Наше детство прошло в доме дедушки невдалеке от Караца, на вершине тучного холма, над Черным морем. Младшую из его дочерей, розу Востока, жемчужину седого Ахема (коли так, старый прохвост мог бы приглядывать за нею получше), обесчестил в придорожном саду наш безымянный родитель, и едва породив нас, она умерла — полагаю, единственно от ужаса и печали. Одна серия сплетен указывала на венгерского коробейника, другая отдавала предпочтение немецкому коллекционеру птиц либо кому-то из членов его экспедиции — скорее всего, таксидермисту. Сумрачные тетки в тяжелых ожерельях, в балахонистых платьях, пропахших бараниной и розовым маслом, с отвратительным рвением ухаживали за нами в пору нашего чудовищного младенчества.

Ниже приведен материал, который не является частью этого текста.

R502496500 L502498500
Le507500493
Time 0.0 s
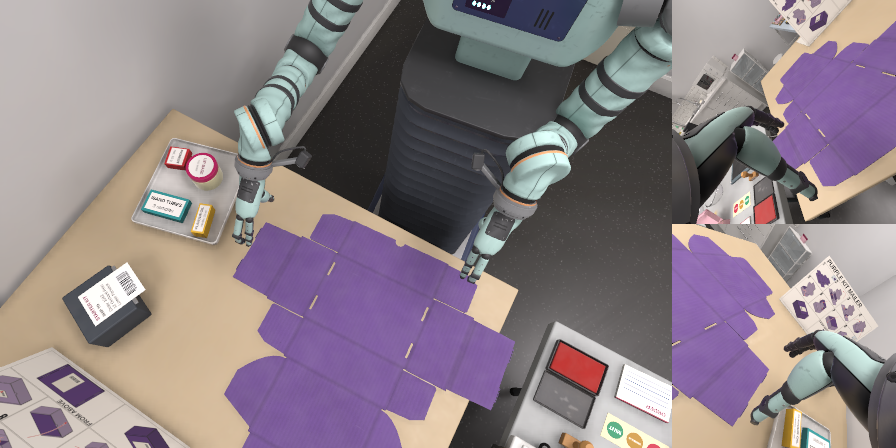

В окрестных деревнях скоро прознали о поразительной новости и принялись засылать к нам на двор разного рода любознательных чужаков. В праздничные дни мы видели, как они карабкаются по склонам нашего холма, будто пилигримы на цветной картинке. Среди них был пастух в семь футов ростом и лысый человечек в очках, и солдаты, и растущие тени кипарисов. Приходили и дети — во всякое время, — и наши ревнивые няньки пинками гнали их прочь; но почти ежедневно какой-нибудь черноглазый, коротко остриженный отрок в выцветших до голубизны штанах с темными заплатами исхитрялся пролезть сквозь кизил, жимолость и сплетенные стволы иудиных дерев в мощеный дворик со стареньким студеным фонтаном, где под выбеленной стеной тихо сидели, посасывая урюк, малютки Ллойд и Флойд (в то время мы носили иные имена, полные вороньих придыханий, — ну да не важно). Тогда, внезапно, «Ж» сталкивалась с «К», римская двойка с единицей, ножницам являлся нож.
Нельзя, конечно, и сравнивать этот познавательный толчок, каким бы ни был он будоражащим, с эмоциональным ударом, постигшим мою мать (и кстати, сколько чистого блаженства в таком намеренном применении притяжательного в единственном числе!). Мама должна была сознавать, что рожает двойню, но узнав, как она несомненно узнала, что двойня оказалась спряженной, — что испытала она тогда? При той несдержанной, невежественной, неистово говорливой родне, что нас окружала, вопль домочадцев должен был подняться прямо у ее измятого ложа, сразу дав ей понять, что случилась какая-то страшная беда; да можно с уверенностью сказать даже, что в горячке испуга и сострадания сестры показали ей двойное дитя. Я не говорю, что мать не может любить такое сдвоенное существо — и забыть в этой любви о темной росе его неблагого зачатия; я только думаю, что смесь отвращения, жалости и материнской любви оказалась ей не по силам. Обе части двойного комплекта, возникшего перед ее испуганным взором, были здоровыми, миловидными маленькими частями с шелковистым светлым пушком на лиловато-розовых крохотных головках, с хорошо сформированными каучуковыми ручками-ножками, двигавшимися словно щупальца какого-то диковинного морского животного. Каждая была явно нормальной, но вместе они образовали чудовище. И впрямь, странно думать, что простая полоска ткани, ломоть плоти размером не более печени ягненка способен превратить радость, гордость, нежность, обожание и благодарность перед Господом в отчаяние и ужас.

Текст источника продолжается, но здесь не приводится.